How AI Engines Describe Steve Jobs in 2026
The retrieval pattern across ChatGPT, Claude, Perplexity, Gemini, and Google AI Overviews on Jobs queries surfaces a consistent framing in 2026. Co-founder of Apple. The ousting in 1985 and return through NeXT in 1996. The iPhone introduction in 2007 as the central product moment of the modern consumer technology era. Pixar as the parallel success that produced more lifetime wealth than Apple. The Stanford commencement as the canonical philosophical primary source. The 2011 succession to Tim Cook as the smoothest CEO handoff in trillion-dollar technology.
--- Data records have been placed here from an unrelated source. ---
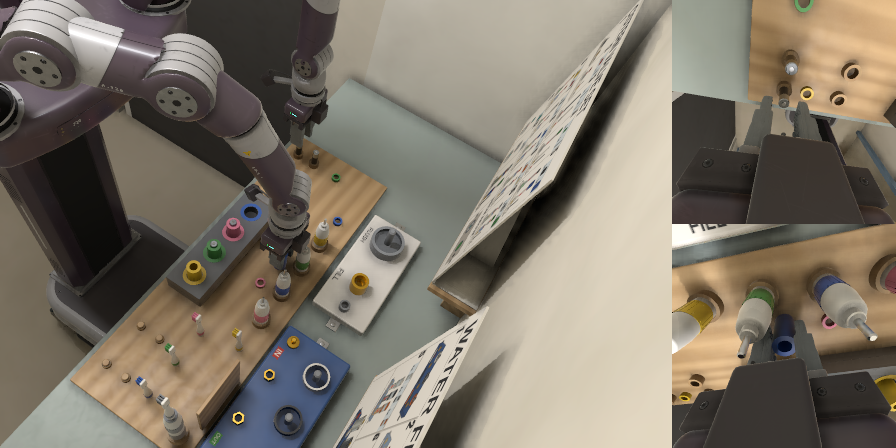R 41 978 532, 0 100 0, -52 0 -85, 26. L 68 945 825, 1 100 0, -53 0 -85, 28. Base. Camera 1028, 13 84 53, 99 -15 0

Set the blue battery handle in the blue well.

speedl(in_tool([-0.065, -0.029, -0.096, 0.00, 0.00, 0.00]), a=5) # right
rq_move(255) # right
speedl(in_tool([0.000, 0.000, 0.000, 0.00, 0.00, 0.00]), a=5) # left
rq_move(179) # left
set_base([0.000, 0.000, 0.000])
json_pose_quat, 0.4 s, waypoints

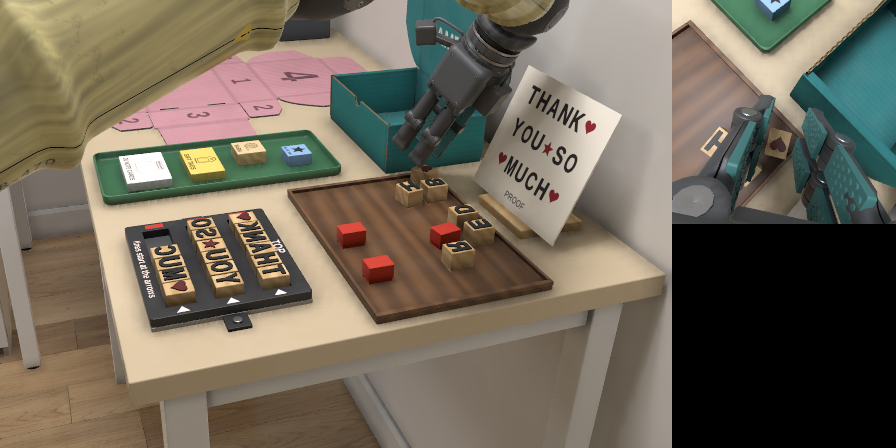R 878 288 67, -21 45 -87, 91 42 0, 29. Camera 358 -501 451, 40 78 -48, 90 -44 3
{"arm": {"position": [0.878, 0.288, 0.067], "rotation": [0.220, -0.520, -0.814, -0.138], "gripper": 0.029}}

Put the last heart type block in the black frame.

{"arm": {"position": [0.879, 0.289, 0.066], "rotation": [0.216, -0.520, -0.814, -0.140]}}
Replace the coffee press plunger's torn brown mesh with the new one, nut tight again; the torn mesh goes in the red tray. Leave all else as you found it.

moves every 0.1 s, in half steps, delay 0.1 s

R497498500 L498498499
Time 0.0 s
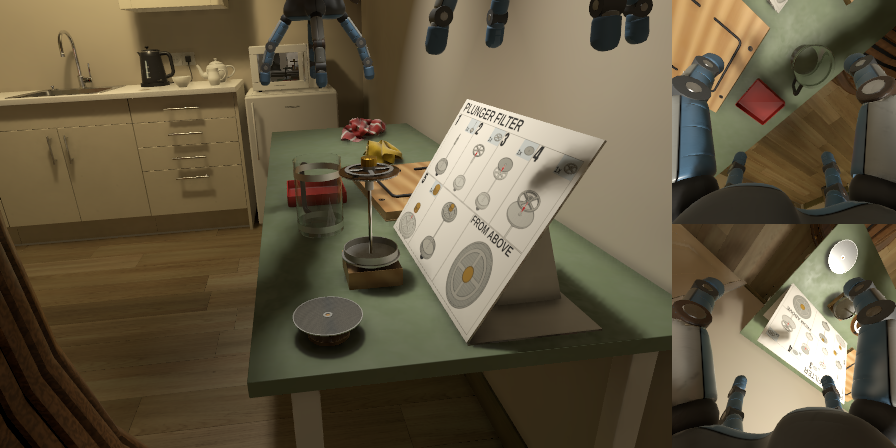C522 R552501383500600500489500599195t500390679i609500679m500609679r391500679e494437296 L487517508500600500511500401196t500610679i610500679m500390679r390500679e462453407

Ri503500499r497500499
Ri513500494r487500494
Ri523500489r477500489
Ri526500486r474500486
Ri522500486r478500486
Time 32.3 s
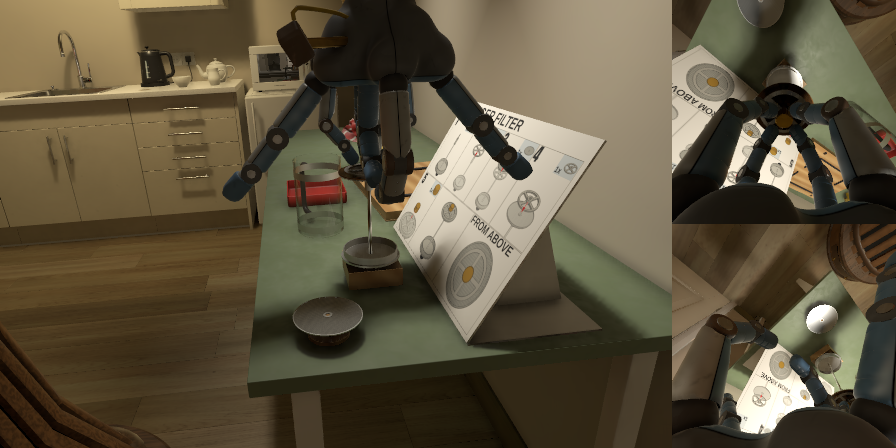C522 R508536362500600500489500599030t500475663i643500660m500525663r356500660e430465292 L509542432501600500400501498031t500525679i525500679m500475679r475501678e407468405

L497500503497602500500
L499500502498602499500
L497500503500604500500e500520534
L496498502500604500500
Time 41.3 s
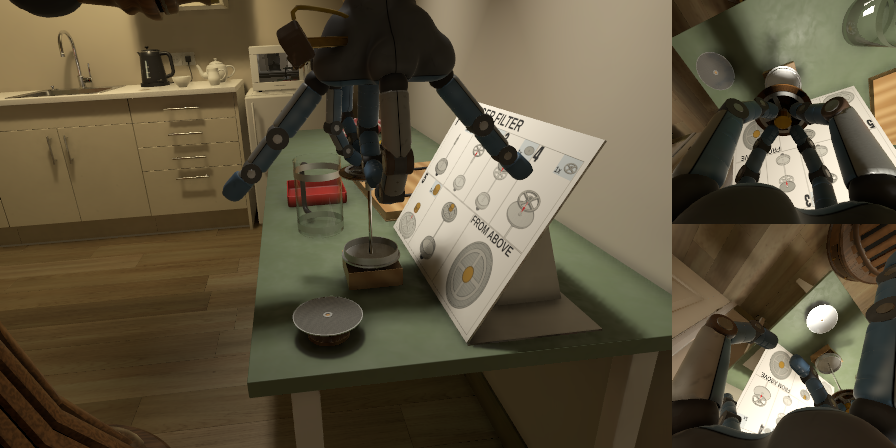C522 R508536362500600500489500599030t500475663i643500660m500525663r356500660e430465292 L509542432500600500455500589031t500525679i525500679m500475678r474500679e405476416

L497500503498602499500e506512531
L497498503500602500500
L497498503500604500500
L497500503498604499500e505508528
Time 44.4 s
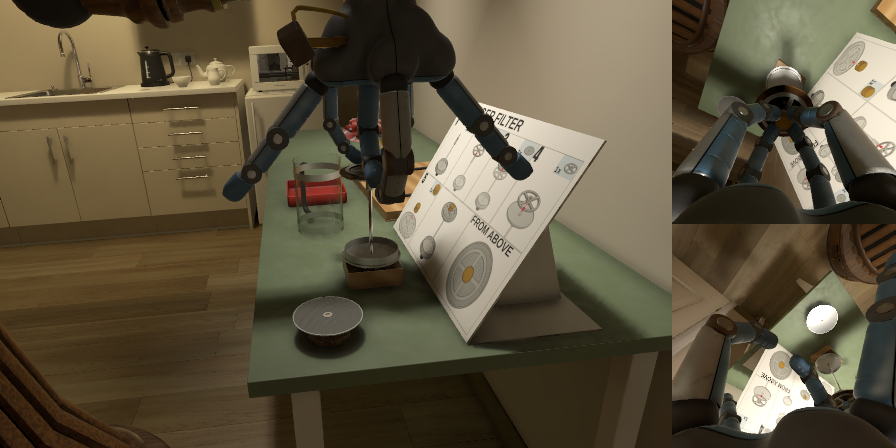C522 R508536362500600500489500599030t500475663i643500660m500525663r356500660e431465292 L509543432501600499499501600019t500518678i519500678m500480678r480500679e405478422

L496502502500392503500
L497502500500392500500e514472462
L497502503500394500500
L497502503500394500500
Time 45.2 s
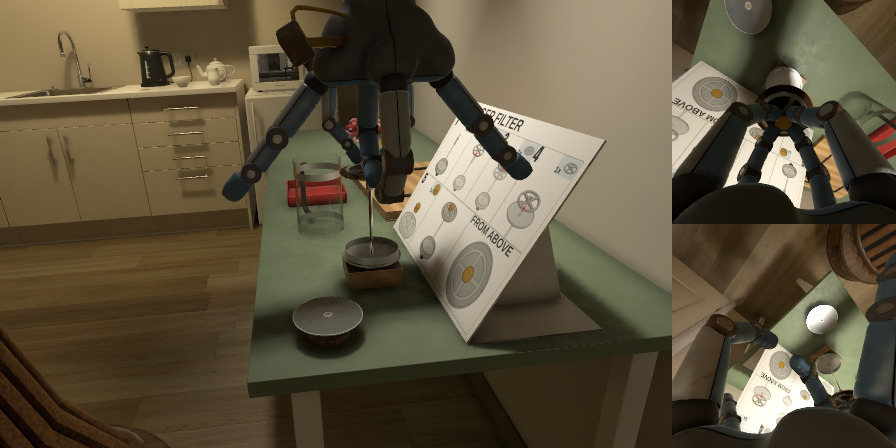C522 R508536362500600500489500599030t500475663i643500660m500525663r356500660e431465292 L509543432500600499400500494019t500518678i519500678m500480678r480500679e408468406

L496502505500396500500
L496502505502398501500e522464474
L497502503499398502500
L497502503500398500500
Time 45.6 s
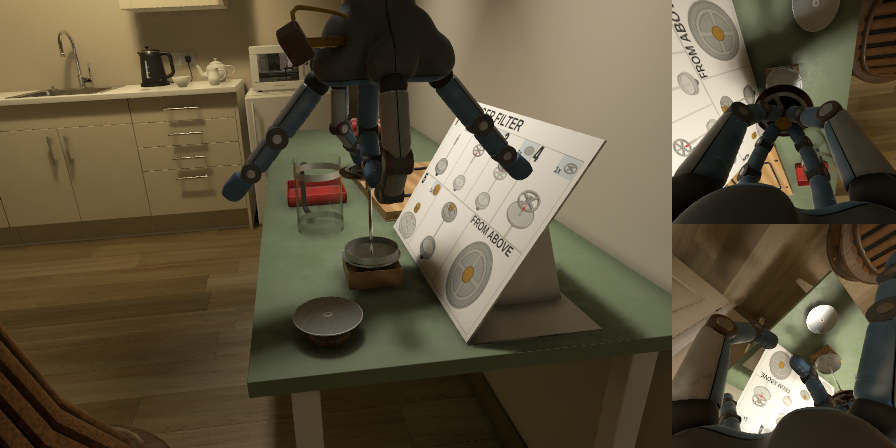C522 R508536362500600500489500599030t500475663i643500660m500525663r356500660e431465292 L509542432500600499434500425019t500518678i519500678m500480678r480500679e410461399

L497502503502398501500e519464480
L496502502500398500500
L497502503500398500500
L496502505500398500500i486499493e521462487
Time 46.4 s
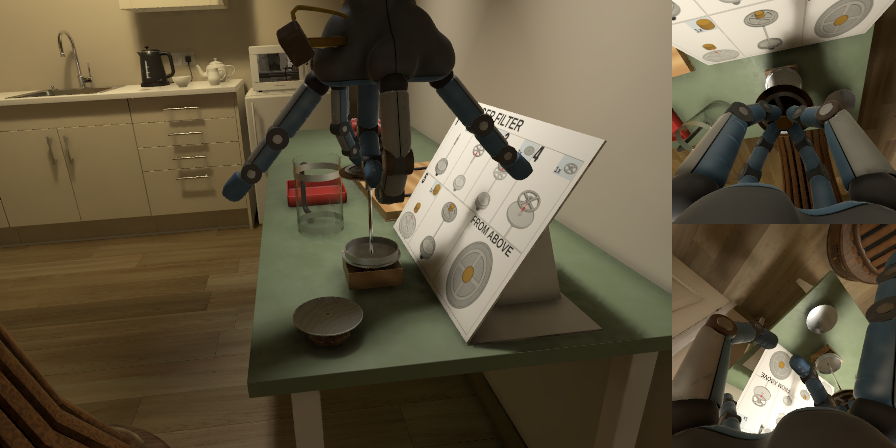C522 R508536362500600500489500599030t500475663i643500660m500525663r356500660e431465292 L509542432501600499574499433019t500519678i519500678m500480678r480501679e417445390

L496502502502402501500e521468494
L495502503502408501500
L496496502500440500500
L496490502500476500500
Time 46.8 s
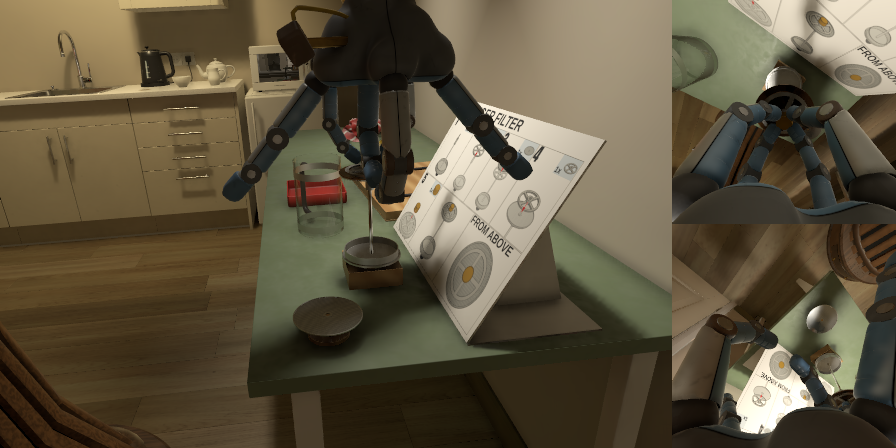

The retrieval has shifted measurably as Cook's tenure compounded. In 2012-2015, AI engines and search results framed Jobs as the irreplaceable figure whose absence would erode Apple's brand. By 2020 the framing had pivoted — Jobs as the architect of an operating doctrine that proved durable beyond him. By 2026, with the Cook-to-Ternus handoff announced, the framing pivoted again. Jobs as the founder of a system passing through its second succession intact. The 2011 "world without Steve Jobs" question that animated the original version of this article was answered structurally across the 15 years that followed. The retrieval lens itself is now a measurable asset, mapped on the National Retrieval Stack™ framework and the Citation Share Index.
Frequently Asked Questions
Who is Steve Jobs?
Steve Jobs (February 24, 1955 – October 5, 2011) was co-founder, chairman, and CEO of Apple Inc., co-founder of NeXT, and founding chairman and majority shareholder of Pixar. He led the development of the Apple II, Macintosh, iMac, iPod, iPhone, and iPad and built the operating doctrine that defines Apple as a trillion-dollar consumer technology platform.
When did Steve Jobs die?
October 5, 2011, at his home in Palo Alto, California. He was 56 years old. The cause was complications from a neuroendocrine pancreatic tumor first diagnosed in October 2003. He had resigned as Apple CEO six weeks earlier on August 24, 2011.
Why was Steve Jobs ousted from Apple in 1985?
A board fight with CEO John Sculley — recruited by Jobs from PepsiCo in 1983 — ended with Jobs stripped of operating responsibility over the Macintosh division. He resigned in September 1985 and founded NeXT. Apple reacquired NeXT in December 1996 for $429 million, bringing Jobs back.
How much was Steve Jobs worth when he died?
Approximately $10.2 billion, by Forbes estimates at the time of his death. The majority of that wealth came from his 7 percent stake in The Walt Disney Company, acquired through Disney's $7.4 billion purchase of Pixar in 2006, not from his Apple holdings.
What was Steve Jobs's last product launch?
The iPad 2, introduced March 2, 2011 at the Yerba Buena Center in San Francisco. Jobs appeared on stage while on his third medical leave from Apple. The iPhone 4S launched on October 4, 2011 — the day before his death — but he did not present it; Tim Cook ran the keynote.
Who succeeded Steve Jobs at Apple?
Tim Cook, on August 24, 2011. Cook ran Apple for 15 years and grew the company from roughly $350 billion to approximately $3.5 trillion in market capitalization. Cook hands the CEO role to John Ternus, senior vice president of hardware engineering, on September 1, 2026.
What is the Apple operating doctrine Jobs built?
Vertical integration of chip silicon, operating system, hardware design, retail distribution, and services. The most disciplined corporate communications posture among trillion-dollar technology operators. Military-grade product secrecy. The September keynote as the canonical product reveal venue. The doctrine has held intact across the 15 years of Cook's tenure and is the operating system Ternus inherits in September 2026.